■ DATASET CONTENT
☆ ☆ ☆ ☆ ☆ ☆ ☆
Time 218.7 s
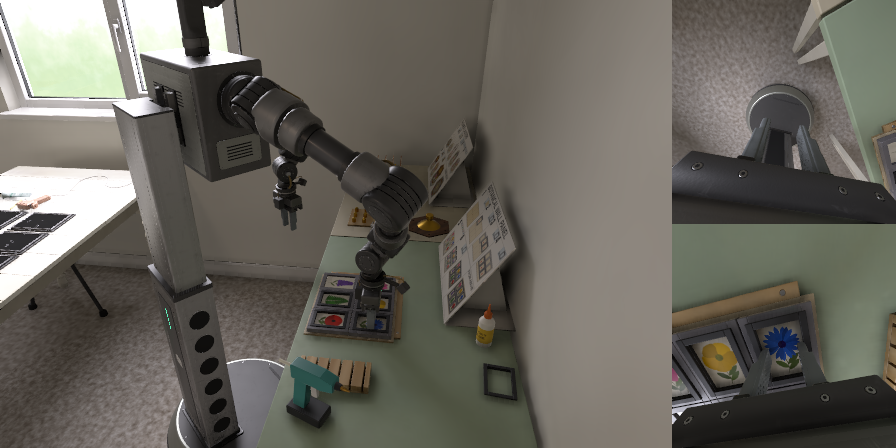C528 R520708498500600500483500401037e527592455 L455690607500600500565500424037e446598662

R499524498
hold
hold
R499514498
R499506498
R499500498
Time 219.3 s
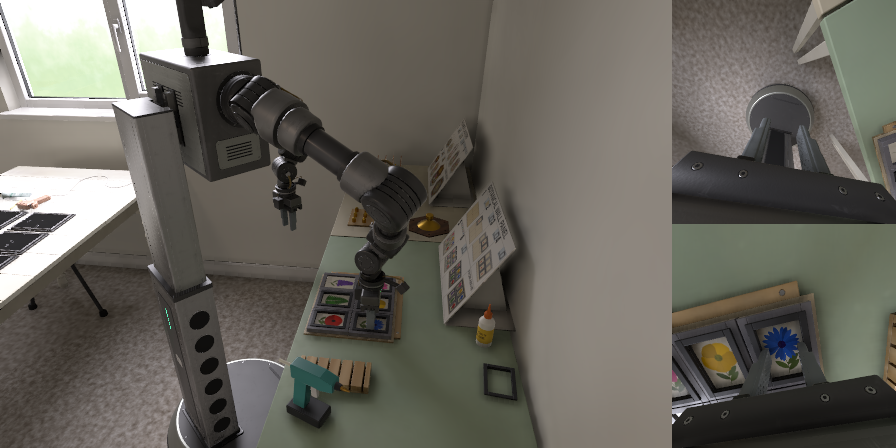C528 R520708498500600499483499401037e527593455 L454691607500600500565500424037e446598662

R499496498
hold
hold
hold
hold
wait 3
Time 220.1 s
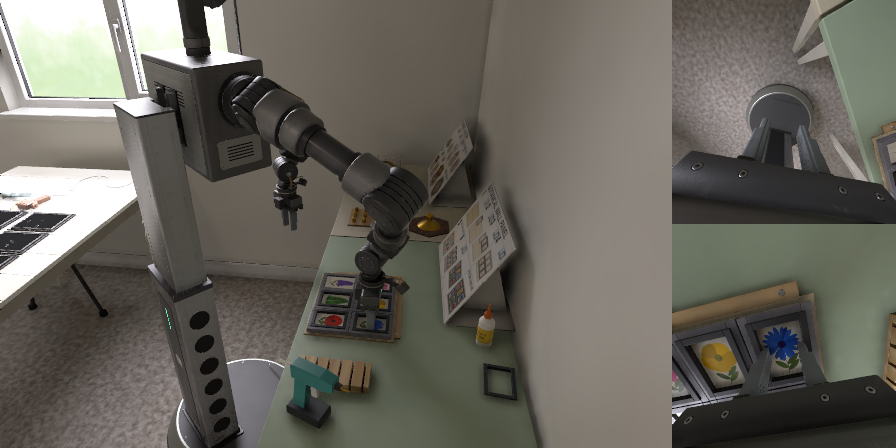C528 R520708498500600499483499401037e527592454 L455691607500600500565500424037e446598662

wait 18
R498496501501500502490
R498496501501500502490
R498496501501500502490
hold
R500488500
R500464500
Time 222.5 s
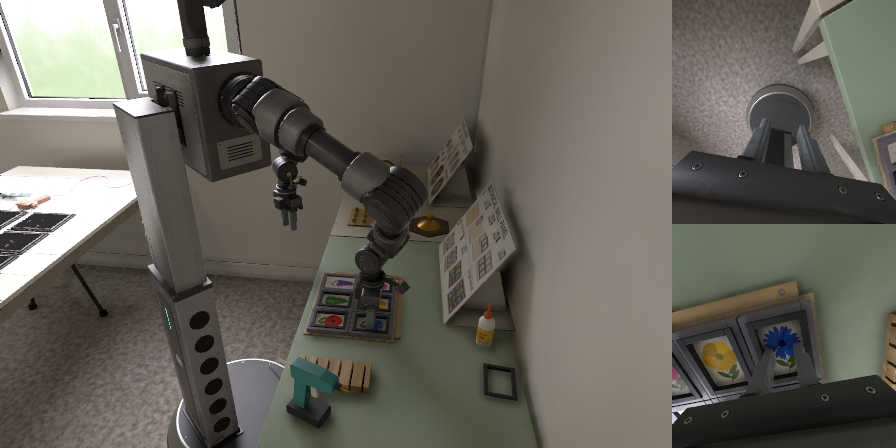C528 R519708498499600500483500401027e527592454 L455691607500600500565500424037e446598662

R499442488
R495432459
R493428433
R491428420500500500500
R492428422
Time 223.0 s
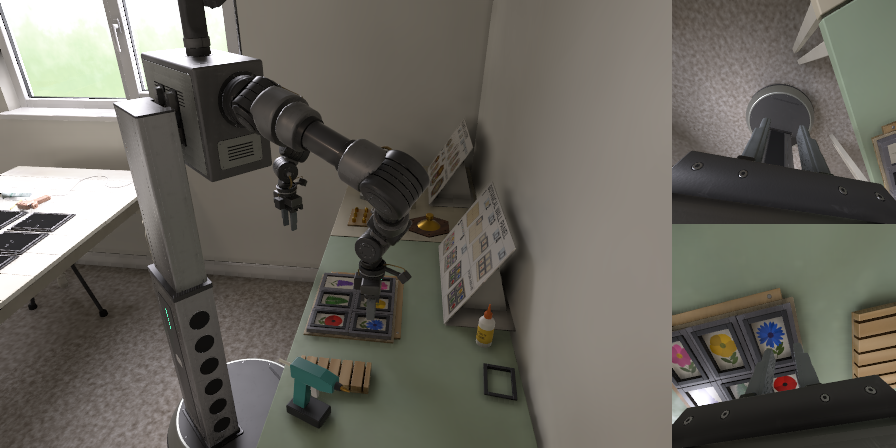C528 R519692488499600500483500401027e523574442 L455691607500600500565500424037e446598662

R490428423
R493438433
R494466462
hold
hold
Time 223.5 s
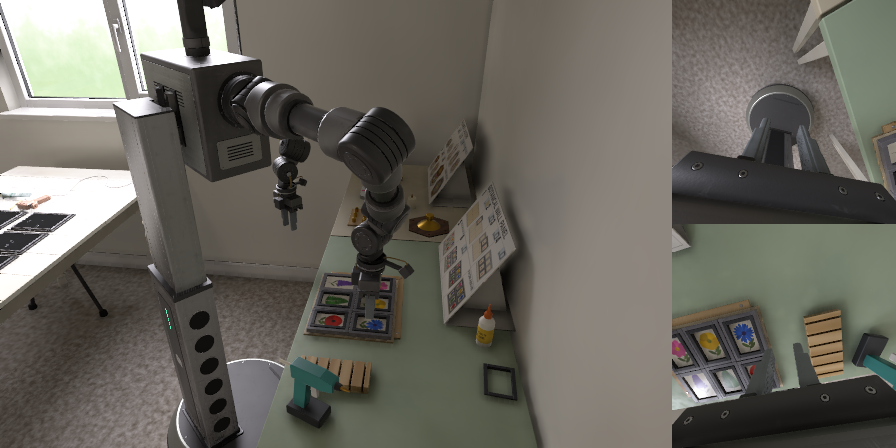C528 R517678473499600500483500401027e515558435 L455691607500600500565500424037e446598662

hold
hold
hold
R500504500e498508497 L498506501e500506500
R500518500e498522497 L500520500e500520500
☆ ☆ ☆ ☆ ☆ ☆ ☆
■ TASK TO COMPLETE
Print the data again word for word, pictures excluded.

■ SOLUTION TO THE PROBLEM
Time 218.7 s
C528 R520708498500600500483500401037e527592455 L455690607500600500565500424037e446598662

R499524498
hold
hold
R499514498
R499506498
R499500498
Time 219.3 s
C528 R520708498500600499483499401037e527593455 L454691607500600500565500424037e446598662

R499496498
hold
hold
hold
hold
wait 3
Time 220.1 s
C528 R520708498500600499483499401037e527592454 L455691607500600500565500424037e446598662

wait 18
R498496501501500502490
R498496501501500502490
R498496501501500502490
hold
R500488500
R500464500
Time 222.5 s
C528 R519708498499600500483500401027e527592454 L455691607500600500565500424037e446598662

R499442488
R495432459
R493428433
R491428420500500500500
R492428422
Time 223.0 s
C528 R519692488499600500483500401027e523574442 L455691607500600500565500424037e446598662

R490428423
R493438433
R494466462
hold
hold
Time 223.5 s
C528 R517678473499600500483500401027e515558435 L455691607500600500565500424037e446598662

hold
hold
hold
R500504500e498508497 L498506501e500506500
R500518500e498522497 L500520500e500520500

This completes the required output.